In August 2012, Brown's ally Dr. Muhammad Al Magariaf was elected head of Libya's General National Congress, making him the country's first post-Gaddafi leader. Brown emailed Epstein the news. Epstein wrote back: "lets see him in new york" (vol00009-efta00940617-pdf-0). Brown replied: "Remember, Dr. Al Magariaf is the guy who I introduced you at the UN reception last June and he was the guy that I wanted you to bring to New York last September for the opening of the UN General Assembly. You were too busy my friend and we loss our advantage because the big guys will be offering him everything now that he is Libya's first democratically elected President." He proposed a "unique selling proposition that separates us with the pack" (vol00009-efta00713082-pdf-0).

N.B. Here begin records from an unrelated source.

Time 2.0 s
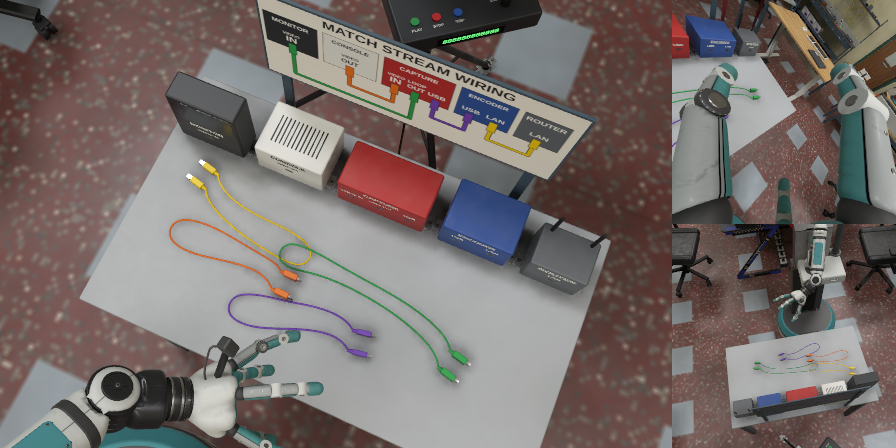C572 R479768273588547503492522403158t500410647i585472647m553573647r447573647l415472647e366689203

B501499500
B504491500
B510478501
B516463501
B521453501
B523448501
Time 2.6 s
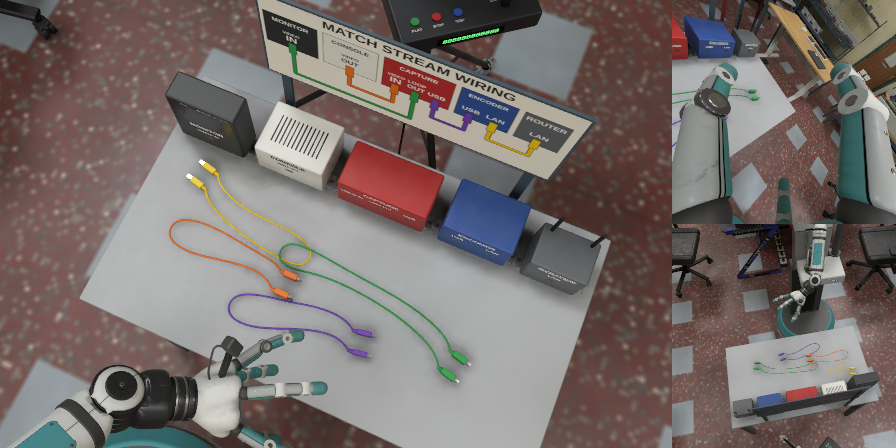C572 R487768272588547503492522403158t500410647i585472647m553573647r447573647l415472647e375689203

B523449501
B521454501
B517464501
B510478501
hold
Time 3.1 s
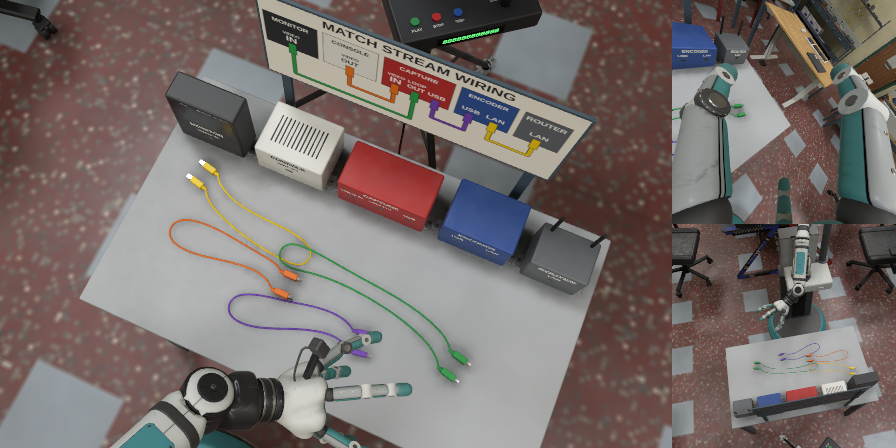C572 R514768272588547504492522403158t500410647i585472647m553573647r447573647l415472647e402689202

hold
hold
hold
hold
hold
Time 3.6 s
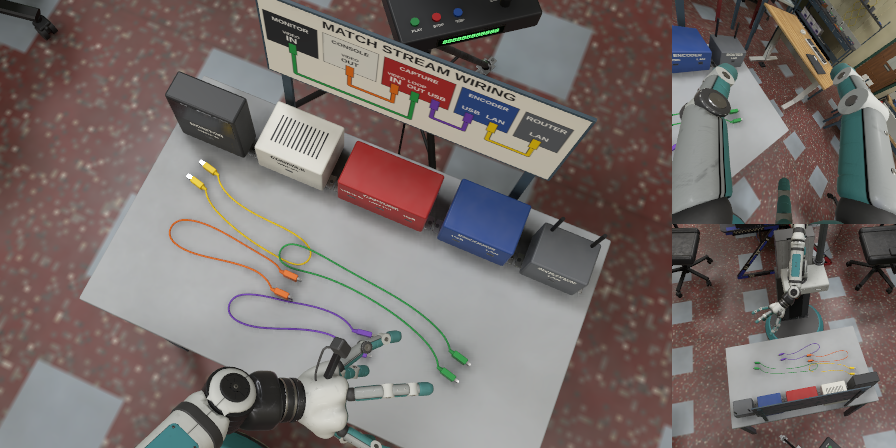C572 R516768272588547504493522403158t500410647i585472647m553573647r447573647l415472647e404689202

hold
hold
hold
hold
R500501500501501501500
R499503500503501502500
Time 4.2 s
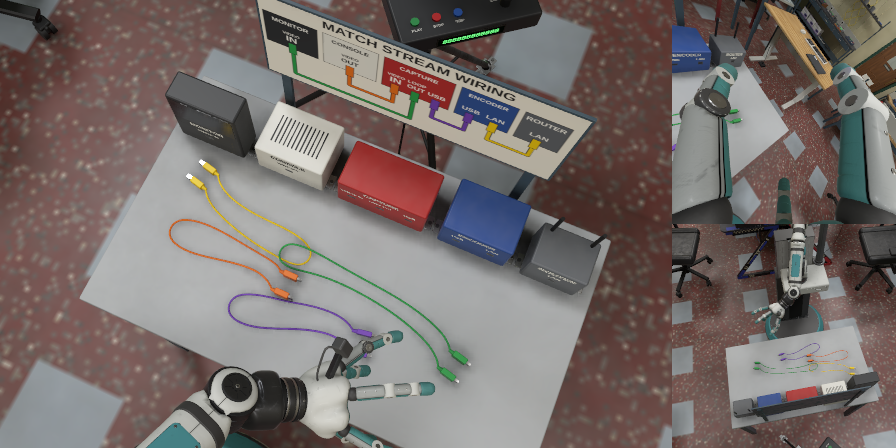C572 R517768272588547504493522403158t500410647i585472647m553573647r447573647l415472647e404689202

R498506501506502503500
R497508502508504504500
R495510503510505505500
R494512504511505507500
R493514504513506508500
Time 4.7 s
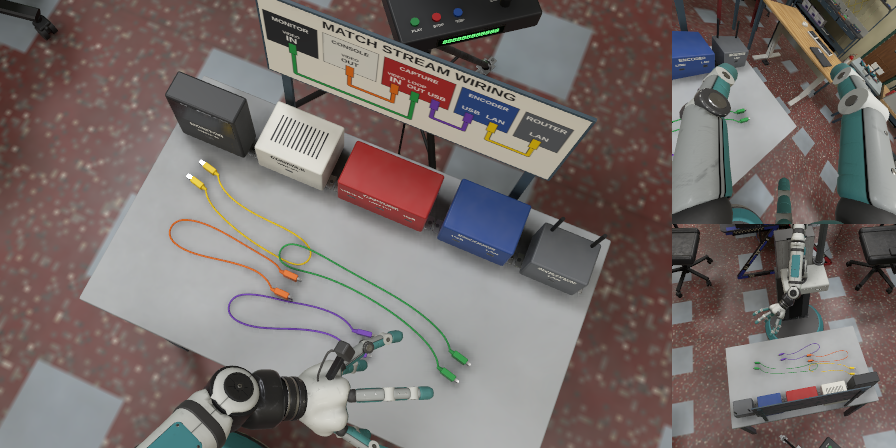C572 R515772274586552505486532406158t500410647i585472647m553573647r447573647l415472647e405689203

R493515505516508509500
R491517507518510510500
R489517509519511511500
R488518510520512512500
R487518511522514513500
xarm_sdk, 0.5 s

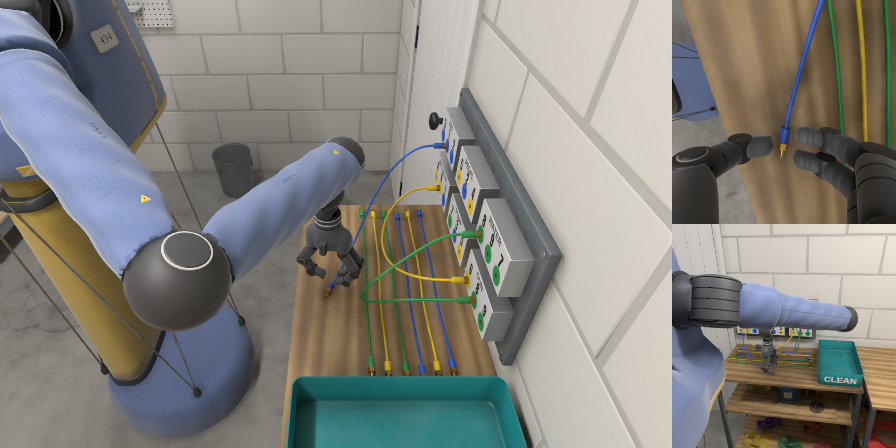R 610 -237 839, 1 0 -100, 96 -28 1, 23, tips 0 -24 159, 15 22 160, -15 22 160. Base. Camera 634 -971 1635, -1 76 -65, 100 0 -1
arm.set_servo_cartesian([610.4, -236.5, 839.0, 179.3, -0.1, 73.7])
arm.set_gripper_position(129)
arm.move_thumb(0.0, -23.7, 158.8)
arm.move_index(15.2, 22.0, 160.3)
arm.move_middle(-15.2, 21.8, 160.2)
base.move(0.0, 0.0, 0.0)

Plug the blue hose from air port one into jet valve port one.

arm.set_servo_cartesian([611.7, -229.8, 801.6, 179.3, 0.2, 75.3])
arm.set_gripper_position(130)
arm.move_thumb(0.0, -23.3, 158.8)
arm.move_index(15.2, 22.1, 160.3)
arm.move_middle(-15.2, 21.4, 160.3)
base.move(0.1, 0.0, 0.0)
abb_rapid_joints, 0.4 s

By March 2013, the Goldman opportunity had passed. Brown emailed: "Not only did Libya's Sovereign Wealth Fund lose $1.3 billion with Goldman Sachs, it also lost $1 billion with Soc Gen I wonder how many more? We blew this opportunity" (EFTA01902481-0).

Three months later, on June 9, 2013, Brown sent Epstein a full prospectus. The document listed almost $100 billion in frozen sovereign funds still awaiting release, refineries to build, ports to develop, a "Rockefeller Center/Century City signature mixed-use" complex for Benghazi, and hospitals, schools, airports, and affordable housing. Brown proposed using former President Magariaf, who had just resigned and was "unshackled to pursue private sector projects," as the in-country partner. "Libya is rich and needs everything," Brown wrote. "Hospitals, Factories, Housing, Schools, Ports, Airports, Roads, Electrical grid. Telecommunications. Office buildings, Commercial centers. Warehouses. Sanitation. And most of all jobs" (vol00009-efta00962613-pdf-0).

The archive contains no reply from Epstein to the June 2013 prospectus. Brown sent 42 emails over two years. Libya's first elected president had been introduced at a UN reception Brown organized. The Goldman Sachs mandate had been offered. The country's entire reconstruction budget was on the table. Epstein never invested.